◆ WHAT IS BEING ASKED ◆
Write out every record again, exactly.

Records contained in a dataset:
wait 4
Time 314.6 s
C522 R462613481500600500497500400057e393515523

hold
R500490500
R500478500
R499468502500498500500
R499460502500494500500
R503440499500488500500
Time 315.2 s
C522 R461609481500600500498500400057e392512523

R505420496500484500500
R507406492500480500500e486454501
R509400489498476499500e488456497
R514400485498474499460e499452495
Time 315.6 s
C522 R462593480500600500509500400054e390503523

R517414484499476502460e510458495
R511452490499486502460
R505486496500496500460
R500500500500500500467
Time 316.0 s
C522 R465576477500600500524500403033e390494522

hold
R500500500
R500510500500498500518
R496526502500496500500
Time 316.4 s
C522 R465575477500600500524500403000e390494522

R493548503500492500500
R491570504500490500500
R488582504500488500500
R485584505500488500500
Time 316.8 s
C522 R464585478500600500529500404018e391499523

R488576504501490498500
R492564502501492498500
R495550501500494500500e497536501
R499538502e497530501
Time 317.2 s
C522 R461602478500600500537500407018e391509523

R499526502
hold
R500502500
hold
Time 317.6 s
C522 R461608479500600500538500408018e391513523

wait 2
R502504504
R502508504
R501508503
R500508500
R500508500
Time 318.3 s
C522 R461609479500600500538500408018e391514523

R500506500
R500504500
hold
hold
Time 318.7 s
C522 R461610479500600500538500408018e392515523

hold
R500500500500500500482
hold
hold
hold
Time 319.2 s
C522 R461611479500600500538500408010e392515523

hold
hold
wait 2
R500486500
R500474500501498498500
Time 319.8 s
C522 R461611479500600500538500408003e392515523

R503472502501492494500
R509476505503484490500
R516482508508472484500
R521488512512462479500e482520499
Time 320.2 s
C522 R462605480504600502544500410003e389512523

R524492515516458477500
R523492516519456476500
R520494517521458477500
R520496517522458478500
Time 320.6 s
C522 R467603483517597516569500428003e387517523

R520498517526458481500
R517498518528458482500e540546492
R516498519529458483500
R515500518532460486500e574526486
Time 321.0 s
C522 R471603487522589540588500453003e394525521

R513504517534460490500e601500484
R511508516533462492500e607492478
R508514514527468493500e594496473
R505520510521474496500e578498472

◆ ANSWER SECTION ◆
wait 4
Time 314.6 s
C522 R462613481500600500497500400057e393515523

hold
R500490500
R500478500
R499468502500498500500
R499460502500494500500
R503440499500488500500
Time 315.2 s
C522 R461609481500600500498500400057e392512523

R505420496500484500500
R507406492500480500500e486454501
R509400489498476499500e488456497
R514400485498474499460e499452495
Time 315.6 s
C522 R462593480500600500509500400054e390503523

R517414484499476502460e510458495
R511452490499486502460
R505486496500496500460
R500500500500500500467
Time 316.0 s
C522 R465576477500600500524500403033e390494522

hold
R500500500
R500510500500498500518
R496526502500496500500
Time 316.4 s
C522 R465575477500600500524500403000e390494522

R493548503500492500500
R491570504500490500500
R488582504500488500500
R485584505500488500500
Time 316.8 s
C522 R464585478500600500529500404018e391499523

R488576504501490498500
R492564502501492498500
R495550501500494500500e497536501
R499538502e497530501
Time 317.2 s
C522 R461602478500600500537500407018e391509523

R499526502
hold
R500502500
hold
Time 317.6 s
C522 R461608479500600500538500408018e391513523

wait 2
R502504504
R502508504
R501508503
R500508500
R500508500
Time 318.3 s
C522 R461609479500600500538500408018e391514523

R500506500
R500504500
hold
hold
Time 318.7 s
C522 R461610479500600500538500408018e392515523

hold
R500500500500500500482
hold
hold
hold
Time 319.2 s
C522 R461611479500600500538500408010e392515523

hold
hold
wait 2
R500486500
R500474500501498498500
Time 319.8 s
C522 R461611479500600500538500408003e392515523

R503472502501492494500
R509476505503484490500
R516482508508472484500
R521488512512462479500e482520499
Time 320.2 s
C522 R462605480504600502544500410003e389512523

R524492515516458477500
R523492516519456476500
R520494517521458477500
R520496517522458478500
Time 320.6 s
C522 R467603483517597516569500428003e387517523

R520498517526458481500
R517498518528458482500e540546492
R516498519529458483500
R515500518532460486500e574526486
Time 321.0 s
C522 R471603487522589540588500453003e394525521

R513504517534460490500e601500484
R511508516533462492500e607492478
R508514514527468493500e594496473
R505520510521474496500e578498472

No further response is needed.